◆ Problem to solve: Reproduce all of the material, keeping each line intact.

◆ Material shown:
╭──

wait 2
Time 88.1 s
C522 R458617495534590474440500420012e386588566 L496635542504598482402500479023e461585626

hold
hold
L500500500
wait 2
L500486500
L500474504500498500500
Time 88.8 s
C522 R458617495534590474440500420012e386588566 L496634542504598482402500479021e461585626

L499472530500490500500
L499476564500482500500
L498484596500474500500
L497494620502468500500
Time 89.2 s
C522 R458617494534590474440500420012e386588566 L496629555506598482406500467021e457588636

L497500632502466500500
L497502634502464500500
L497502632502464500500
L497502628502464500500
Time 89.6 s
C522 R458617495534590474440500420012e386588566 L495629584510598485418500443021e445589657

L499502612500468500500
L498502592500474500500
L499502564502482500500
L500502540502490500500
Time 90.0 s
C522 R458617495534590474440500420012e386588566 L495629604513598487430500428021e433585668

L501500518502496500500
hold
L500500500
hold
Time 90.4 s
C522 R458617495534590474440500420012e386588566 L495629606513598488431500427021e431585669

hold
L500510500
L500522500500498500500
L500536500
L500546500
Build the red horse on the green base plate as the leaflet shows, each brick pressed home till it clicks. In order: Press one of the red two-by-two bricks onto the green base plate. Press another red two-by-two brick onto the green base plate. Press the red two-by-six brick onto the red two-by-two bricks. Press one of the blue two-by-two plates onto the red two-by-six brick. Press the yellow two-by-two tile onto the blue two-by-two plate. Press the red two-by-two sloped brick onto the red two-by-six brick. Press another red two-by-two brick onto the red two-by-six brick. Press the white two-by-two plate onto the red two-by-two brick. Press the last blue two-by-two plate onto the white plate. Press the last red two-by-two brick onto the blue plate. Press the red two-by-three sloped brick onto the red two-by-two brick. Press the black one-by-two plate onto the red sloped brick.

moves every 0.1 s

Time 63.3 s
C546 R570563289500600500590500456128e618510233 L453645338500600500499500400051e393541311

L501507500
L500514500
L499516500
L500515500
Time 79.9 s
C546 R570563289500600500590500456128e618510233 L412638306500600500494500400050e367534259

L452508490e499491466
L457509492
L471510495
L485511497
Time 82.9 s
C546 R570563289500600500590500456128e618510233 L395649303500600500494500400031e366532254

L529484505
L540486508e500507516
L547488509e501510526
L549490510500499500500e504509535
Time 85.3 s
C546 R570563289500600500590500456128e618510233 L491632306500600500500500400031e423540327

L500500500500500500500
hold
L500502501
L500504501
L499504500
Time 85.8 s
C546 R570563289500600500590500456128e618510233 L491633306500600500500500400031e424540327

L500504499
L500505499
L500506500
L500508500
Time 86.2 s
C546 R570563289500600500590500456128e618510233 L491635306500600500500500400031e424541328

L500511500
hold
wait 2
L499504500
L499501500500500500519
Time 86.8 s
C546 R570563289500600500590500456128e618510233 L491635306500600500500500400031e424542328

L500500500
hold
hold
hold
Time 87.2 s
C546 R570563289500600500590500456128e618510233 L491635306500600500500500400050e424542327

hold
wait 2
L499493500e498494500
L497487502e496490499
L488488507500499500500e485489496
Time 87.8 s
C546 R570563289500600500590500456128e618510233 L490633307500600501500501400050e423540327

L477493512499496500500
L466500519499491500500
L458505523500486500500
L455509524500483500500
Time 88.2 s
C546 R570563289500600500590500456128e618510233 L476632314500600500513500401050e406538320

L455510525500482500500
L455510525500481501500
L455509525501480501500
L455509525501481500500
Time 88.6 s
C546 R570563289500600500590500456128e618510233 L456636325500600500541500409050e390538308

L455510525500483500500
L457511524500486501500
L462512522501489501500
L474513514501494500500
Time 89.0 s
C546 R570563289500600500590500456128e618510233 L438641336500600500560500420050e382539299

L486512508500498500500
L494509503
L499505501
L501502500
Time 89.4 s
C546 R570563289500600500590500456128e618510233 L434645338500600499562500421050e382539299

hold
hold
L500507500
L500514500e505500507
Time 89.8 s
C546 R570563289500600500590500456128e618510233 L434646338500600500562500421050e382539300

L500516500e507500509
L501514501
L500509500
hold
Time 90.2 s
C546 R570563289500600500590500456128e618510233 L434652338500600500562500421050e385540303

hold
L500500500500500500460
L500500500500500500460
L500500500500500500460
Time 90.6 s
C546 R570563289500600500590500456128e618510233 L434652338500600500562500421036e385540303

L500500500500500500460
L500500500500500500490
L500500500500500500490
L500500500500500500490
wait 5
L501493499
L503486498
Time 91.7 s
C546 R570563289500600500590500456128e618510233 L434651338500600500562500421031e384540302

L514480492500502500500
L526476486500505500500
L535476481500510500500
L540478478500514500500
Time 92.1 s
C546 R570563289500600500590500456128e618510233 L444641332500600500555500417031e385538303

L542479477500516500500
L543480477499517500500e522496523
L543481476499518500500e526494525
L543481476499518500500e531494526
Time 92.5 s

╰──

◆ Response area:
wait 2
Time 88.1 s
C522 R458617495534590474440500420012e386588566 L496635542504598482402500479023e461585626

hold
hold
L500500500
wait 2
L500486500
L500474504500498500500
Time 88.8 s
C522 R458617495534590474440500420012e386588566 L496634542504598482402500479021e461585626

L499472530500490500500
L499476564500482500500
L498484596500474500500
L497494620502468500500
Time 89.2 s
C522 R458617494534590474440500420012e386588566 L496629555506598482406500467021e457588636

L497500632502466500500
L497502634502464500500
L497502632502464500500
L497502628502464500500
Time 89.6 s
C522 R458617495534590474440500420012e386588566 L495629584510598485418500443021e445589657

L499502612500468500500
L498502592500474500500
L499502564502482500500
L500502540502490500500
Time 90.0 s
C522 R458617495534590474440500420012e386588566 L495629604513598487430500428021e433585668

L501500518502496500500
hold
L500500500
hold
Time 90.4 s
C522 R458617495534590474440500420012e386588566 L495629606513598488431500427021e431585669

hold
L500510500
L500522500500498500500
L500536500
L500546500
Build the red horse on the green base plate as the leaflet shows, each brick pressed home till it clicks. In order: Press one of the red two-by-two bricks onto the green base plate. Press another red two-by-two brick onto the green base plate. Press the red two-by-six brick onto the red two-by-two bricks. Press one of the blue two-by-two plates onto the red two-by-six brick. Press the yellow two-by-two tile onto the blue two-by-two plate. Press the red two-by-two sloped brick onto the red two-by-six brick. Press another red two-by-two brick onto the red two-by-six brick. Press the white two-by-two plate onto the red two-by-two brick. Press the last blue two-by-two plate onto the white plate. Press the last red two-by-two brick onto the blue plate. Press the red two-by-three sloped brick onto the red two-by-two brick. Press the black one-by-two plate onto the red sloped brick.

moves every 0.1 s

Time 63.3 s
C546 R570563289500600500590500456128e618510233 L453645338500600500499500400051e393541311

L501507500
L500514500
L499516500
L500515500
Time 79.9 s
C546 R570563289500600500590500456128e618510233 L412638306500600500494500400050e367534259

L452508490e499491466
L457509492
L471510495
L485511497
Time 82.9 s
C546 R570563289500600500590500456128e618510233 L395649303500600500494500400031e366532254

L529484505
L540486508e500507516
L547488509e501510526
L549490510500499500500e504509535
Time 85.3 s
C546 R570563289500600500590500456128e618510233 L491632306500600500500500400031e423540327

L500500500500500500500
hold
L500502501
L500504501
L499504500
Time 85.8 s
C546 R570563289500600500590500456128e618510233 L491633306500600500500500400031e424540327

L500504499
L500505499
L500506500
L500508500
Time 86.2 s
C546 R570563289500600500590500456128e618510233 L491635306500600500500500400031e424541328

L500511500
hold
wait 2
L499504500
L499501500500500500519
Time 86.8 s
C546 R570563289500600500590500456128e618510233 L491635306500600500500500400031e424542328

L500500500
hold
hold
hold
Time 87.2 s
C546 R570563289500600500590500456128e618510233 L491635306500600500500500400050e424542327

hold
wait 2
L499493500e498494500
L497487502e496490499
L488488507500499500500e485489496
Time 87.8 s
C546 R570563289500600500590500456128e618510233 L490633307500600501500501400050e423540327

L477493512499496500500
L466500519499491500500
L458505523500486500500
L455509524500483500500
Time 88.2 s
C546 R570563289500600500590500456128e618510233 L476632314500600500513500401050e406538320

L455510525500482500500
L455510525500481501500
L455509525501480501500
L455509525501481500500
Time 88.6 s
C546 R570563289500600500590500456128e618510233 L456636325500600500541500409050e390538308

L455510525500483500500
L457511524500486501500
L462512522501489501500
L474513514501494500500
Time 89.0 s
C546 R570563289500600500590500456128e618510233 L438641336500600500560500420050e382539299

L486512508500498500500
L494509503
L499505501
L501502500
Time 89.4 s
C546 R570563289500600500590500456128e618510233 L434645338500600499562500421050e382539299

hold
hold
L500507500
L500514500e505500507
Time 89.8 s
C546 R570563289500600500590500456128e618510233 L434646338500600500562500421050e382539300

L500516500e507500509
L501514501
L500509500
hold
Time 90.2 s
C546 R570563289500600500590500456128e618510233 L434652338500600500562500421050e385540303

hold
L500500500500500500460
L500500500500500500460
L500500500500500500460
Time 90.6 s
C546 R570563289500600500590500456128e618510233 L434652338500600500562500421036e385540303

L500500500500500500460
L500500500500500500490
L500500500500500500490
L500500500500500500490
wait 5
L501493499
L503486498
Time 91.7 s
C546 R570563289500600500590500456128e618510233 L434651338500600500562500421031e384540302

L514480492500502500500
L526476486500505500500
L535476481500510500500
L540478478500514500500
Time 92.1 s
C546 R570563289500600500590500456128e618510233 L444641332500600500555500417031e385538303

L542479477500516500500
L543480477499517500500e522496523
L543481476499518500500e526494525
L543481476499518500500e531494526
Time 92.5 s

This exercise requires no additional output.